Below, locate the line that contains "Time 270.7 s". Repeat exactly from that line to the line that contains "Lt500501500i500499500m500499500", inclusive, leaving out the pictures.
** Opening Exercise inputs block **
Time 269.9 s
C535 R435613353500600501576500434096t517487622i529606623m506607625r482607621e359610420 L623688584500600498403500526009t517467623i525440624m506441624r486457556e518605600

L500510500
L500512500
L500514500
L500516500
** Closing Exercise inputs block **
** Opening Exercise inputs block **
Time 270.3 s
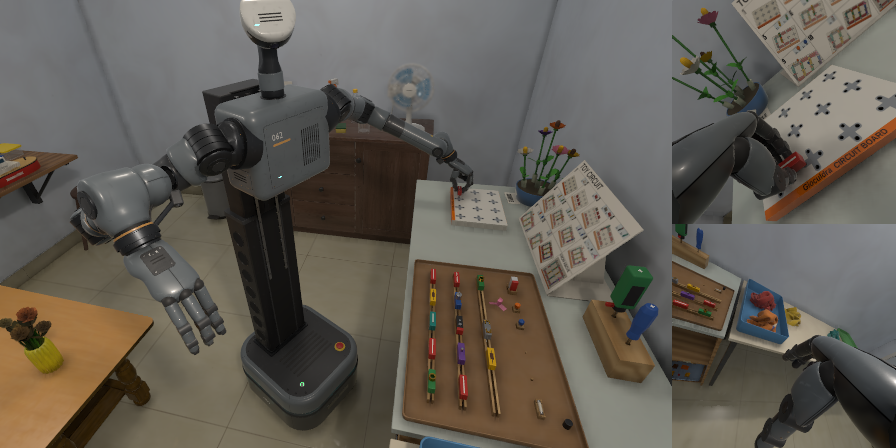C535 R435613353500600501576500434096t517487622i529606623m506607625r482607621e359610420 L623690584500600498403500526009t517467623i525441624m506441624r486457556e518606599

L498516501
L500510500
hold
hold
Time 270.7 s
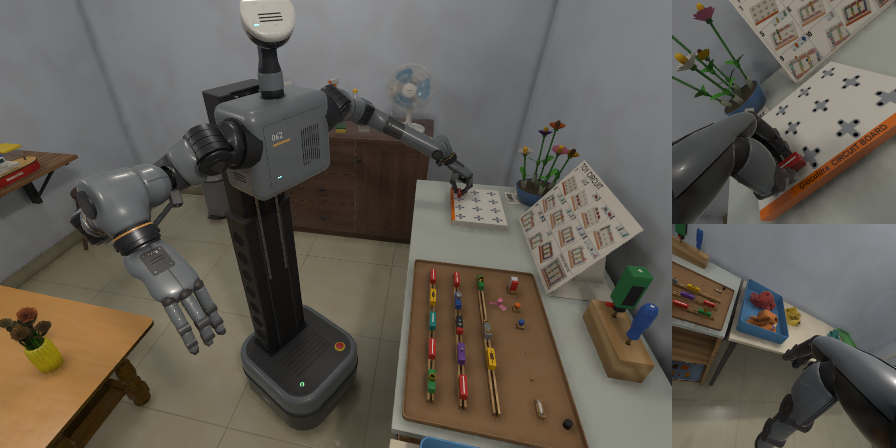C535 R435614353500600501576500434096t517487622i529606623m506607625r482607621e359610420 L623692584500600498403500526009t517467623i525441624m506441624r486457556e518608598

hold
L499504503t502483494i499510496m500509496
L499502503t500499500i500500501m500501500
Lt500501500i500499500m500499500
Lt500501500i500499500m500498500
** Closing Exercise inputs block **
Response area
Time 270.7 s
C535 R435614353500600501576500434096t517487622i529606623m506607625r482607621e359610420 L623692584500600498403500526009t517467623i525441624m506441624r486457556e518608598

hold
L499504503t502483494i499510496m500509496
L499502503t500499500i500500501m500501500
Lt500501500i500499500m500499500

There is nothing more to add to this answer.